Internet has transformed the way we deal with our money
Not so long ago, we were told that the Internet would change our whole lives. Almost: we now spend what seems like most of our lives staring at screens big and small. We all know the news simultaneously. We can e-mail each other about how awful things are. We blog. We tweet. We twitter. We Digg. We IM. We are Linkedin and we log out. It's a miracle that anything gets done.
Most of that is froth. More importantly, the Internet has changed money. In a number of ways, money is a different commodity today from the one it was a dozen years ago. The Internet has certainly changed retail banking; the news that current accounts are to be phased out by 2018 underlines the change.
The demise of the old ways has been hastened by online banking. Widely embraced in Bermuda and everywhere else it is available, online banking and ATM machines mean that no one need stand in line any more for most transactions. Online has replaced in line.
The ability to transfer money online to and from one's accounts anywhere at any time was made available first to corporations, but now anyone can have that service. It has attracted some 60 percent of the British retail market. I don't have the figures for Bermuda, but I'd put it somewhere near half. Paying bills was never easier technologically, just as finding the money to pay them has never been harder.
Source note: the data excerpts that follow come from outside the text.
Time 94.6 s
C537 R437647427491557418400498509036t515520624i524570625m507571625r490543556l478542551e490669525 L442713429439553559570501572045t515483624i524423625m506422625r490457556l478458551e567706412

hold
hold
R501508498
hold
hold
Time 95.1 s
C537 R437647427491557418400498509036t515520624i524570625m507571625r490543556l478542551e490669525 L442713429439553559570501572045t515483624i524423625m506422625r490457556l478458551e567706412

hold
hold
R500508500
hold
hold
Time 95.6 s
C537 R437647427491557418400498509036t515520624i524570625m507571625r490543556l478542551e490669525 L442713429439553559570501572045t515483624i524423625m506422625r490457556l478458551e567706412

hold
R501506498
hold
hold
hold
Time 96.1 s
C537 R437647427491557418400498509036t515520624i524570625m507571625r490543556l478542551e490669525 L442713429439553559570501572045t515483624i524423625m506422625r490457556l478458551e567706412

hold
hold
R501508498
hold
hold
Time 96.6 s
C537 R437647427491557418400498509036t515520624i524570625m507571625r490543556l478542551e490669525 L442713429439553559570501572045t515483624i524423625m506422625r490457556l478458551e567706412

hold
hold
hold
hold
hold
Dealing in stocks was once the preserve of the stockbroker. Now individuals and companies are able to trade securities online. In Britain, 90 percent of share transactions are now carried out online, although I can't decide what that figure means.
Ultimately, all transactions are carried out online, either in part or in their entirety. The web has changed the way we shop. It affords the widest possible range of choices, and enables price comparison. Just about anything for sale anywhere in the world can be delivered to you with a few mouse clicks. You can usually tell just what you're buying and dictate when and where it is delivered, if you have the necessary resources.
E-Bay and other auction sites I've never heard of have created a greatly more efficient second-hand market for stuff you didn't know you wanted, but now feel you must have. The auction process is exhilarating and it is possible to find precious things among a community that seems more honest than the general one in which we all live. (I may just have had good luck.)
People are rushing home to go online at certain hours to book particular seats on aircraft that have more leg room than other seats. Other people buy their music online and wouldn't know a stylus if it scratched them on the schnozz. Online gambling means that whatever happens in Las Vegas, you'll never know about it, because you're on the couch in your smalls hoping to make a killing on a poker website.
In poorer economies than Bermuda's, electronic coupons are all the rage as a means of saving money. Before going shopping, one prints off savings vouchers from the relevant websites, reducing the cost of purchases. There was something infra-dig about this practice when the coupons were delivered in newspapers, but apparently hip young things are busy printing out vouchers and saving $1 here and 39 cents there. Pretty soon, it adds up, to $1.39.
A quick final thought: The Internet has changed our social relationships. Many of them have become plagued by rudeness. Whenever a cell phone rings, an angel gets her wings, which is fine. The problem is that one conversation has to stop to allow a fresh one to begin. The party of the first conversation now has to sit there like a lemon for a while. People sit there like lemons because they know that their turn will come and someone else will have to sit there like a lemon while they pretend to have an important conversation. It's a vicious circle.
When I was a lad, that kind of behaviour would have earned you a biff on the beezer, and well-deserved at that. Now, "I gotta take this call" leaves one on hold, usually without a magazine to read. It's not acceptable. If you do that to people with your beastly cell phone, shame on you. Stop it at once.
Disclaimer: I'm not saying that saving $1.39 is a bad thing. Far from it. I am merely questioning the whole notion of spending time printing coupons. There's the cost of the ink and the cost of the time. Time is money, and all that. For $1.39, the costs may be much higher.
* * *
To my great dismay, I missed the Royal Visit. Apparently, a failsafe system exists under which, when Her Majesty is in Bermuda, I am required to be in London. It must have something to do with international stability, making sure that at least one person in London has a clue, that sort of thing. I mention this only because, had I been on the Island, I too would have lined the streets.
The pink carpet was a nice touch. No, I'm not going to say it.